Blog: How sure is the Congress about its Lok Sabha poll candidates
Blog: How sure is the Congress about its Lok Sabha poll candidates
The Congress is set to announce the first list of its candidates for the coming Lok Sabha elections anytime next week, way ahead of other parties. The list is expected to include nominees from the bulk of, if not all, the eleven seats in Chhattisgarh. The party had lost 10 of these to the BJP in the last round in 2009. The eleventh and the sole winner for the party – Charan Das Mahant is a state minister in the UPA cabinet

The Congress is set to announce the first list of its candidates for the coming Lok Sabha elections anytime next week, way ahead of other parties. The list is expected to include nominees from the bulk of, if not all, the eleven seats in Chhattisgarh. The party had lost 10 of these to the BJP in the last round in 2009. The eleventh and the sole winner for the party – Charan Das Mahant is a state minister in the UPA cabinet

According to reports filtering out, the process of discussions at various levels is over and a consensus among the leadership on the names of the potential candidates has emerged. Yet, a few glitches have stopped the leadership from making the announcement of names.

A seat for Ajit Jogi is one of them.

After a stint of 12 years in the Rajya Sabha, Jogi was first elected for Lok Sabha from Raigarh in 1998. He fought and won his next election in 1999 from Shahdol, now in Madhya Pradesh. Within the five years following this election in Shahdol, he quit Lok Sabha, became Chief Minister of the newly created state, fought and won a bye election in 2001 for the assembly from Marwahi, fought and won yet another regular election from Marwahi in the 2003 assembly election, resigned as the Chief Minister when his party failed to muster the numbers to form new government, and was ready to contest the next Lok Sabha elections in 2004.

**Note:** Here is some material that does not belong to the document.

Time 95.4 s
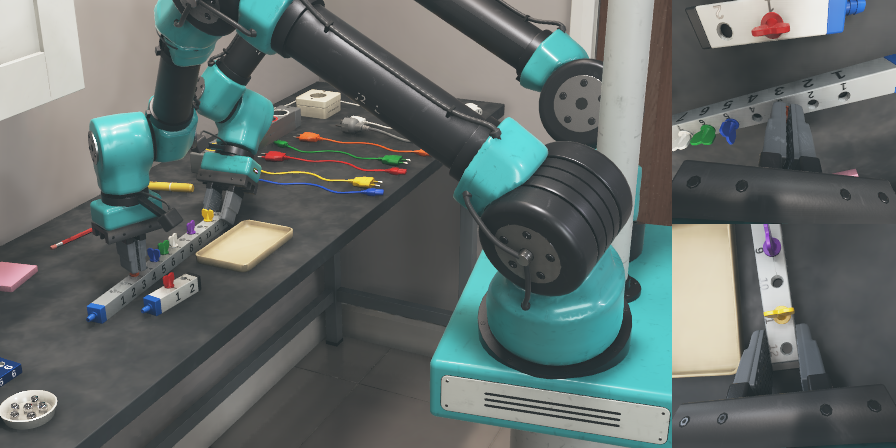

The seat Jogi opted to contest from in 2004 was Mahasamund. This parliamentary seat, along with its assembly segments, has the history of returning members of the Shukla family – the first Chief Minister Ravi Shankar Shukla was an MLA from Saraipali segment, his elder son Shyama Charan was from another segment Rajim on several occasions, and the younger son Vidya Charan from this parliamentary seat on numerous occasions (Shyama Charan’s son Amitesh has been representing Congress in Rajim segment after his father’s retirement and death).

In the preceding five years much had happened in the Shukla camp too. Vidya Charan Shukla had returned to the Congress fold in the early nineties and was a member of the Narsimha Rao cabinet. When the state of Chhattisgarh was carved out of Madhya Pradesh he was a strong contender for the Chief Minister’s post. However, the high command perhaps as a result of the trust deficit preferred Ajit Jogi over him. This resulted in Shukla quitting the Congress and resurrecting the Nationalist Congress Party in the state well in time for the 2003 assembly elections to the state assembly. His party failed to come to power and he abandoned it and joined the BJP.

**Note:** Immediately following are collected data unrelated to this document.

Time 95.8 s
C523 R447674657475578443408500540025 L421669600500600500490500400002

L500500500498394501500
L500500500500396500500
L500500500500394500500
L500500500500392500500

The 2004 parliamentary elections in Mahasamund thus saw Vidya Charan Shukla as a BJP candidate against Ajit Jogi from the Congress which the latter won. Incidentally Jogi was the solitary Congress candidate to win that round in the state. Before the Lok Sabha term could end, assembly elections were held in 2008 and Jogi returned to his assembly seat in Marwahi. The Lok Sabha elections in the following year saw his wife contesting and losing Bilaspur seat against Dilip Singh Judeo of the BJP.

Now the state leadership of the party wants Jogi to take over from where his wife had left and fight Lok Sabha polls from Bilaspur. But if Jogi is dithering, one reason is the large scale migration that this region is in the habit of seeing. Between the months of February and June around two lakh poor migrate in search of employment from Bilaspur and surrounding areas of Chhattisgarh. These poor, the Congress likes to believe, are its vote bank and an election in this period is bound to have the effect of their absence.

Another seat that is coming in the way of the announcement of the list is the neighboring Champa-Janjgir - the solitary seat in the state reserved for the Scheduled Castes. The Congress is trying to reach an understanding with the BSP which in turn is eager to stretch the canvass of understanding beyond Uttar Pradesh. Champa-Janjgir, presently held by the BJP, is one such seat BSP would Congress to forfeit in its favour. If this happens at the cost of the BSP support in rest of the seats in the state, the Congress can hope to gain a lot. The SCs are believed to have voted mostly for the BJP in the recent assembly polls when 9 out of 10 seats reserved for the SCs went to the BJP.

The party is not too sure about its choice in Mahasamund too. It feels morally committed to giving ticket to Pratibha Pandey, the daughter of Vidya Charan Shukla who was killed along with the state Congress chief and other party leaders by the Maoists in May last year. Yet the conflicting ground reports on her prospects are creating hurdles in finalizing her name.